Truth is the fundamental principle of productive conversations. Despite this kind of integrity being the pledge of news outlets to uphold, many such outlets today find themselves in a frantic race to run stories, often without its full volume and fair interpretation. When “ABC’s Brian Ross reported that former Trump’s National Security Adviser Michael Flynn revealed that he’d been ordered to contact Russian officials during the campaign," Trump advocates howled piously in celebration of their “righteousness," only to learn shortly after that “Flynn’s instructions came [after the election] during the transition period -- when it was perfectly appropriate for incoming Trumpies to reach out to their counterparts abroad" (Post Editorial Board). Needless to say, the Trump advocates were dejected, but the larger concern resided in the dissolving of ABC’s credibility. An audience had been eclipsed from a truth, and the fallibility of the news outlet’s ability to uphold its responsibility of accurately representing a case was displayed, ensuing in a widespread delusion. In essence, our perceptions are vulnerable to change, but the truth, which ironically, is procured from the eyes of designated others, most certainly are not.

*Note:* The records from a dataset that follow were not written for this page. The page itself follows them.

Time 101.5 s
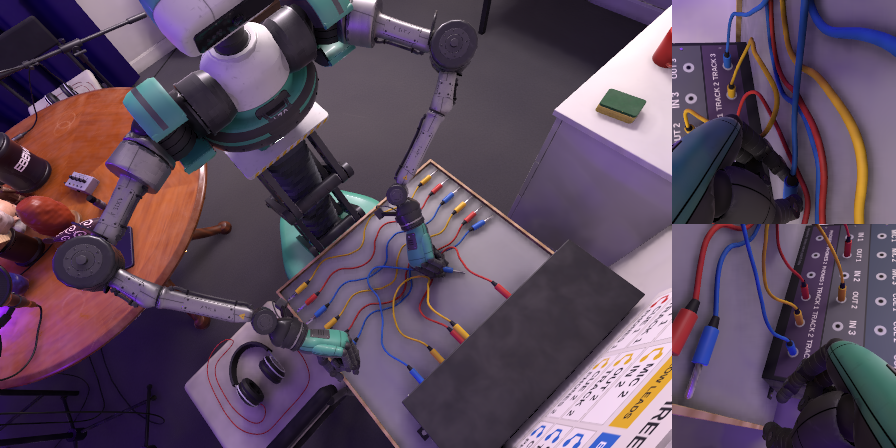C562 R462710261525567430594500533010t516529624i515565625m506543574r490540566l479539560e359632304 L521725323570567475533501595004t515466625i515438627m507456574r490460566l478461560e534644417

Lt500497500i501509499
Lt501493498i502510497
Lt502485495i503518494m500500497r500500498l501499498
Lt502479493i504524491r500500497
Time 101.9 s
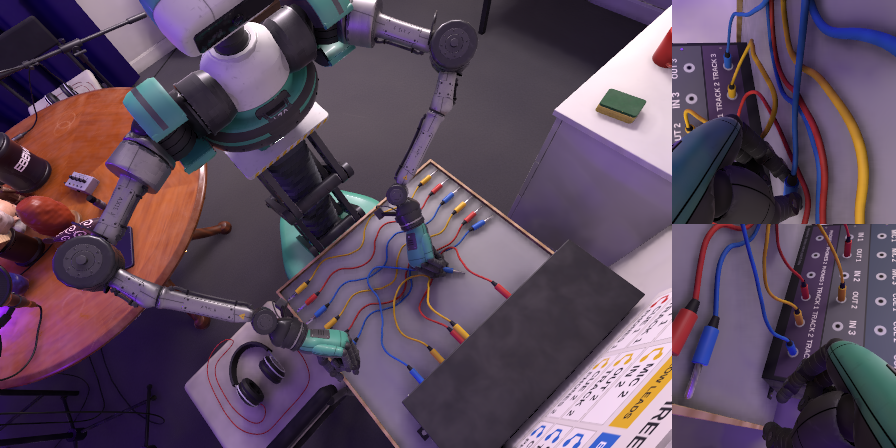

Rewind back a few decades and the same phenomenon can be observed, but with less candid errors. In 1959, a rise of heart disease, was noticed by doctors. Upon investigation, Ancel Keys, an American physiologist, concluded that sugar was the leading cause of the disease, “but only because he cherry-picked his data to get the result he wanted" (Conover). A rivaling researcher, John Yudkin, on the other hand, procured data traditionally, accurately arriving at the conclusion that sugar was the culprit of heart disease and weight gain. Yet, Keys’ popularity won him the undeserving credibility it took for the notion of fat inducing heart disease to be cemented in popular belief, which still alarmingly prevails today. Consequently, media consumers were led astray once again, this time with their understanding of objectivity being the victim of slander. Popular thinks overtook rational opinions based on empirical evidence, and mob mentality became the voice of the generation.

Media bias and misrepresentation may remain a timeless quandary, but our decisions to buy into them don’t have to be. News outlets, despite their noble purpose to inform public masses, are just as fallible as media consumers, and as such, should be trusted only when proven consistent alongside their reporting counterparts. As such, we should only lend authority to what we see and hear when we have exhausted all of our avenues of information so that we can establish outlooks on real world issues in a way that is the most holistic and objective - because unfortunately, journalism doesn't have that luxury.